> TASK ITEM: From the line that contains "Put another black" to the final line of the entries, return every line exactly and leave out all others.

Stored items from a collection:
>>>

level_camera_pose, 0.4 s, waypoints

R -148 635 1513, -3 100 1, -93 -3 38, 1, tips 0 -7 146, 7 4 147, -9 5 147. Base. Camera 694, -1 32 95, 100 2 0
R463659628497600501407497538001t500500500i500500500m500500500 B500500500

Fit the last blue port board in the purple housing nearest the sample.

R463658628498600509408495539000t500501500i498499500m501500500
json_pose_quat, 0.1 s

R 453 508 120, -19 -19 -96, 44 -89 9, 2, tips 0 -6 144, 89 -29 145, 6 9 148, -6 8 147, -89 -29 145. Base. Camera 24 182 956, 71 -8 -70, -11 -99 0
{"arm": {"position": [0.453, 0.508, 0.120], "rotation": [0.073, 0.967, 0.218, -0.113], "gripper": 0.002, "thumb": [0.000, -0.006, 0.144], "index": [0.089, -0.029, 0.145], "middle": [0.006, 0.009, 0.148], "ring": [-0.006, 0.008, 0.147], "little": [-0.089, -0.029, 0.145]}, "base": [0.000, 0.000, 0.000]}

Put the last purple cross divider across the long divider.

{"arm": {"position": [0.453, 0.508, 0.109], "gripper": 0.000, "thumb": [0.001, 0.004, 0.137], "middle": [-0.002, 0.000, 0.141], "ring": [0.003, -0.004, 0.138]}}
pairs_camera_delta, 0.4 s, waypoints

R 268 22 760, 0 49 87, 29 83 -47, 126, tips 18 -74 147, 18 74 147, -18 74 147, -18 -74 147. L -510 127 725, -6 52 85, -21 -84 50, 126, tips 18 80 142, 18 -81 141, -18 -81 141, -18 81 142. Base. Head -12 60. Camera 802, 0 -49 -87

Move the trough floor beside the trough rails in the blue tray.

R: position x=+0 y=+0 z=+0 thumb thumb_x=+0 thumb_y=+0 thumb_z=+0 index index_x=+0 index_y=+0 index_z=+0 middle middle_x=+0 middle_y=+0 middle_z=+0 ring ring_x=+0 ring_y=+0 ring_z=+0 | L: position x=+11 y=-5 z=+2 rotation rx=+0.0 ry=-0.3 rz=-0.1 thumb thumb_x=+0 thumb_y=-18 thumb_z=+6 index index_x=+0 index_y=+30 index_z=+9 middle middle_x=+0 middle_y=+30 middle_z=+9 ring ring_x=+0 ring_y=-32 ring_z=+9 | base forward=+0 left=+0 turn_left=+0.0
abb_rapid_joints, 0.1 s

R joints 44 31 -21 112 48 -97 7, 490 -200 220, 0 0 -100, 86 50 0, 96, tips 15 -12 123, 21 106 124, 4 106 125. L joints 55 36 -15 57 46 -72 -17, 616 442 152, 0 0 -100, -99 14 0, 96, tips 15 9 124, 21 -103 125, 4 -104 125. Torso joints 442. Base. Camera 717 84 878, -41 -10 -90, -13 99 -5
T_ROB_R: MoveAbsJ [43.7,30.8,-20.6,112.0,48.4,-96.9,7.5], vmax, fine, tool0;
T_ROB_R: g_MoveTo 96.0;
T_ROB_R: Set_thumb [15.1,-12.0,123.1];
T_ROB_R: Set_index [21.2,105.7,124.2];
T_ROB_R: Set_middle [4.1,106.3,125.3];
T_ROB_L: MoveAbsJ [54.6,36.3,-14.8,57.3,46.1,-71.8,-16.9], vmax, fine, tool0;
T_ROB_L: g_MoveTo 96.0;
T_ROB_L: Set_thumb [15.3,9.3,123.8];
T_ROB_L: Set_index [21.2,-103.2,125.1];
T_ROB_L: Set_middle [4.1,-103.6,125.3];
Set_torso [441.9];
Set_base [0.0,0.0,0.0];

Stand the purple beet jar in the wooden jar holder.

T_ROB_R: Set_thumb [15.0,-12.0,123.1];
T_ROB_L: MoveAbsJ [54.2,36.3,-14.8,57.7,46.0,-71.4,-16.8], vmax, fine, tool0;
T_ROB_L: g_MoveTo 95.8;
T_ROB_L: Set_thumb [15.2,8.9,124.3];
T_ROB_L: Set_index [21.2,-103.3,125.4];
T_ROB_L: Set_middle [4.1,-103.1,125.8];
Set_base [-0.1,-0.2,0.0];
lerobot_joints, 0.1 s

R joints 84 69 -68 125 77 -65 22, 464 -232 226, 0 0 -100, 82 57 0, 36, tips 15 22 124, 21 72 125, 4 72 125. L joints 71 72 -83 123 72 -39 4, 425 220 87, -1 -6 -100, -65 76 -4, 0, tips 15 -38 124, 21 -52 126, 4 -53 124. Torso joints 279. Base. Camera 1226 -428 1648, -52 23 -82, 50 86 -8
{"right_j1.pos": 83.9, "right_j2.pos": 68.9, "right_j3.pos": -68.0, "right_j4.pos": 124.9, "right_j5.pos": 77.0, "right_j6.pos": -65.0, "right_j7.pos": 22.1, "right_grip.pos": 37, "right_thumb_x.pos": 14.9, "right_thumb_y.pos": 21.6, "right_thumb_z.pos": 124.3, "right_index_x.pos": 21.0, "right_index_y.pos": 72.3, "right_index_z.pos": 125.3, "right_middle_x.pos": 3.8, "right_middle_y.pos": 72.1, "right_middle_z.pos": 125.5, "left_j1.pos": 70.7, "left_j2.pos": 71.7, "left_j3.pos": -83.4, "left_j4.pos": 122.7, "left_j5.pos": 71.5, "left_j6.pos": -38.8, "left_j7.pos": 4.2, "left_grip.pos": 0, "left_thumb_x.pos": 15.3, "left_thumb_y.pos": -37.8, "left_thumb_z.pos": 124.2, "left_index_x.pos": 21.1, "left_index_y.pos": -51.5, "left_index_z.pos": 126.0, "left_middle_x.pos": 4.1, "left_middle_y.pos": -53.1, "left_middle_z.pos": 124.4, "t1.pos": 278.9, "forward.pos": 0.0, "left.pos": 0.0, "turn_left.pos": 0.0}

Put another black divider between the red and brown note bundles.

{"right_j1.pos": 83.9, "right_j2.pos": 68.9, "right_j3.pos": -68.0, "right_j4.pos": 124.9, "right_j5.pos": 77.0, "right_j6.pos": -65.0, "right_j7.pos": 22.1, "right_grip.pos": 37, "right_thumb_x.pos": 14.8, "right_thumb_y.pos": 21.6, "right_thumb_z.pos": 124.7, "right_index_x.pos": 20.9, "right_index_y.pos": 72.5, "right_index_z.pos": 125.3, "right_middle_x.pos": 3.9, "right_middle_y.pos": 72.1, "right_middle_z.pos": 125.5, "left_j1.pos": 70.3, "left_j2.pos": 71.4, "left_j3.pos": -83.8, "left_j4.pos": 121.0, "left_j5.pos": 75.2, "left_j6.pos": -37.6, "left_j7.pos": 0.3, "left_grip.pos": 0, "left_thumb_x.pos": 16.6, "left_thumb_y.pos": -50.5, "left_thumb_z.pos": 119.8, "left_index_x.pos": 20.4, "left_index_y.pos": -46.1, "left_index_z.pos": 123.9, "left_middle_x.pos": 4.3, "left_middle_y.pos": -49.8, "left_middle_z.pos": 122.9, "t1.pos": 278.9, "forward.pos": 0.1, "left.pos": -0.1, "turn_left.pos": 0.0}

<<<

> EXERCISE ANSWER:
Put another black divider between the red and brown note bundles.

{"right_j1.pos": 83.9, "right_j2.pos": 68.9, "right_j3.pos": -68.0, "right_j4.pos": 124.9, "right_j5.pos": 77.0, "right_j6.pos": -65.0, "right_j7.pos": 22.1, "right_grip.pos": 37, "right_thumb_x.pos": 14.8, "right_thumb_y.pos": 21.6, "right_thumb_z.pos": 124.7, "right_index_x.pos": 20.9, "right_index_y.pos": 72.5, "right_index_z.pos": 125.3, "right_middle_x.pos": 3.9, "right_middle_y.pos": 72.1, "right_middle_z.pos": 125.5, "left_j1.pos": 70.3, "left_j2.pos": 71.4, "left_j3.pos": -83.8, "left_j4.pos": 121.0, "left_j5.pos": 75.2, "left_j6.pos": -37.6, "left_j7.pos": 0.3, "left_grip.pos": 0, "left_thumb_x.pos": 16.6, "left_thumb_y.pos": -50.5, "left_thumb_z.pos": 119.8, "left_index_x.pos": 20.4, "left_index_y.pos": -46.1, "left_index_z.pos": 123.9, "left_middle_x.pos": 4.3, "left_middle_y.pos": -49.8, "left_middle_z.pos": 122.9, "t1.pos": 278.9, "forward.pos": 0.1, "left.pos": -0.1, "turn_left.pos": 0.0}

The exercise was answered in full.